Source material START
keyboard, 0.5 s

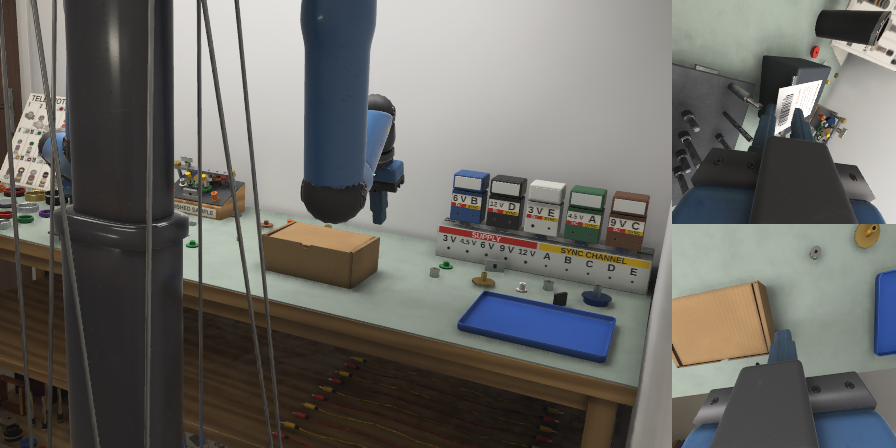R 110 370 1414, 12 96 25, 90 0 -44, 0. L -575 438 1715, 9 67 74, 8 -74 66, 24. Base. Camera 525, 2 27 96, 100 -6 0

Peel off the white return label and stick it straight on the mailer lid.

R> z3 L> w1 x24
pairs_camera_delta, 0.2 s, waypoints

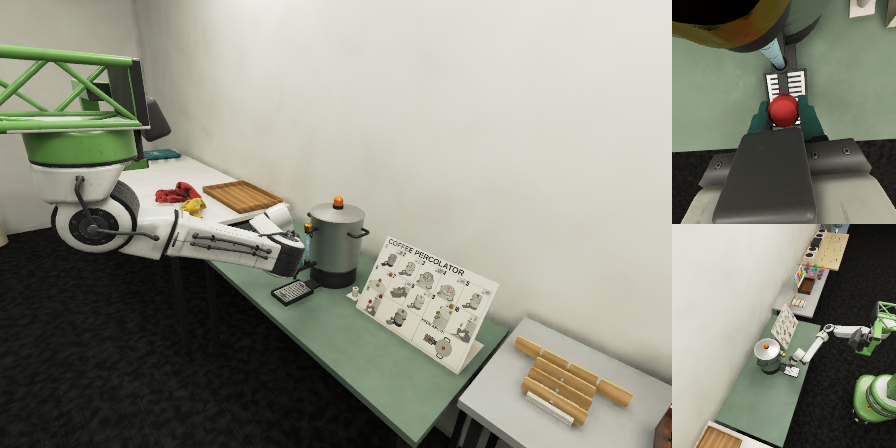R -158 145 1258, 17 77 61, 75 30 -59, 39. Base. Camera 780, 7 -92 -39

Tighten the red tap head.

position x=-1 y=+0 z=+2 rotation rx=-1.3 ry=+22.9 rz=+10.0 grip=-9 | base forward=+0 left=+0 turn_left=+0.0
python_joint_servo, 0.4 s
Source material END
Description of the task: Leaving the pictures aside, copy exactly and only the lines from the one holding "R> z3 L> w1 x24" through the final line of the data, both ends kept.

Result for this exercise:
R> z3 L> w1 x24
pairs_camera_delta, 0.2 s, waypoints

R -158 145 1258, 17 77 61, 75 30 -59, 39. Base. Camera 780, 7 -92 -39

Tighten the red tap head.

position x=-1 y=+0 z=+2 rotation rx=-1.3 ry=+22.9 rz=+10.0 grip=-9 | base forward=+0 left=+0 turn_left=+0.0
python_joint_servo, 0.4 s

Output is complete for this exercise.